Let's use the Pythagorean theorem to find the length of the edge of the square base.

The Pythagorean theorem states that in a right triangle, the square of the hypotenuse is equal to the sum of the squares of the other two sides.

In this case, the height of the pyramid is one of the sides of the right triangle, the slant height is the hypotenuse, and the length of the edge of the square base is the other side.

Using the Pythagorean theorem:
(length of edge of square base)^2 + (height)^2 = (slant height)^2

Let's substitute the given values into the equation and solve for the length of the edge of the square base:

(length of edge of square base)^2 + (321)^2 = (436.5)^2

(length of edge of square base)^2 = (436.5)^2 - (321)^2

(length of edge of square base)^2 = 190225 - 103041

(length of edge of square base)^2 = 87216

Taking the square root of both sides to solve for the length of the edge of the square base:

length of edge of square base = sqrt(87216)

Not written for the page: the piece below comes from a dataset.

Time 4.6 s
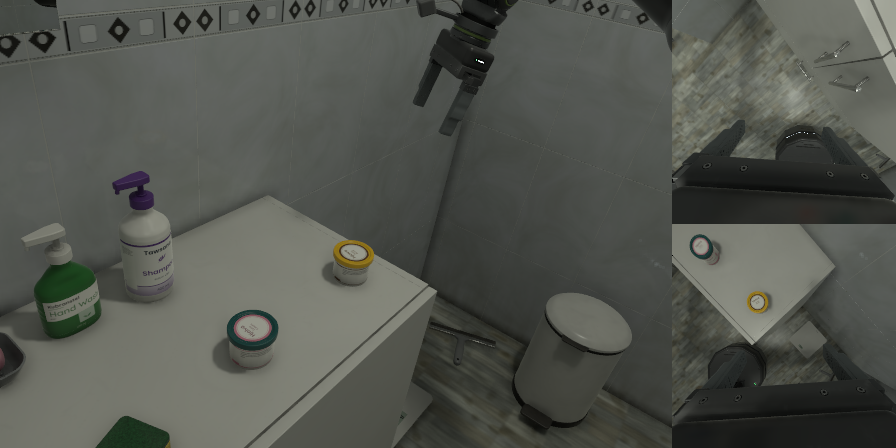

length of edge of square base ≈ 295.1

Rounding to the nearest tenth, the length of the edge of the square base is approximately 295.1.

No

Apologies for the error. Let's correct the calculation.

Using the Pythagorean theorem:
(length of edge of square base)^2 + (height)^2 = (slant height)^2

Substituting the given values:
(length of edge of square base)^2 + (321)^2 = (436.5)^2

(length of edge of square base)^2 = (436.5)^2 - (321)^2

(length of edge of square base)^2 = 190522.25 - 103041

(length of edge of square base)^2 = 87481.25

Taking the square root of both sides:
length of edge of square base = sqrt(87481.25)

Rounding to the nearest tenth:
length of edge of square base ≈ 295.6

Therefore, the length of the edge of the square base is approximately 295.6.